Wow, thanks Rue, for answering an age old question that has been bothering me for years, to wit: “Is there anything more boring than tying knots?” I now know that yes, there is something more boring–reading about someone tying knots!
However, your rendition was significantly less boring than some people’s. The amazing Rue can even write excitingly about a dull subject (okay, that’s stretching it, but I just insulted our high pooh-bah and I don’t want to get blacklisted).
My next to oldest sister has always been a bit of a prude, at least when it comes to profane language. When my next to my age sister and I were both in high school, she (the prude sister, not my sister who was still in high school. They all married young, but not that young) got very angry at her husband because he was playing George Carlin’s album The 7 Words You Can’t Say on TV or Radion for us, even though it wasn’t even the title track. (Why am I telling you this? Just read on, all will be revealed).
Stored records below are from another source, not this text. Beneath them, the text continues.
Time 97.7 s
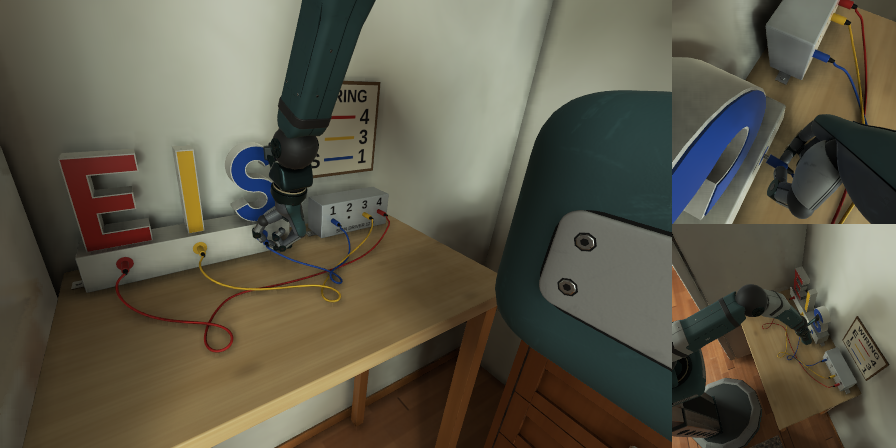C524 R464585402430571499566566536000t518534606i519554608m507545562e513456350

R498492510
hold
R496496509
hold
So, when I was about 10 or 11, my BIL (who maybe wasn’t my brother-in-law yet, but would be and still is) taught us all a new card game (ah-ha, the connection). My sister told us the name of the game was “The Good Neighbor Game” and that’s what we called it for several years.
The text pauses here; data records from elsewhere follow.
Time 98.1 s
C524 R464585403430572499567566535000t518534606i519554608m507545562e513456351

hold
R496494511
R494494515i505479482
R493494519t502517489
Cut to the summer before my senior year in high school. Having finally made some friends, I’m spending a weekend with said friends at a cabin on the river. In the evening, while listening, (over and over and over again in the timeless manner of teenage girls everywhere), to the newly released Eagles’ album Hotel California, we play cards. Getting tired of whatever we had been playing, I suggest the Good Neighbor game. After describing the game, I’m met with gales of laughter (okay, maybe just a snicker or two). It seems that the game I’ve been calling “The Good Neighbor” game is more commonly know as “Crap on Your Neighbor”, a name admittedly more in keeping with the central theme of the game, which is, of course, to screw the other guy so you can win, but I had always thought the name (Good Neighbor) was tongue in cheek.
The lesson to be learned? That’s easy. After an experience like this, one cannot fail to understand that Hotel California might just be one of the most perfect albums ever recorded (if it wasn’t for that sucky New Kid in Town, it would be the most perfect, but even genius sometimes falters).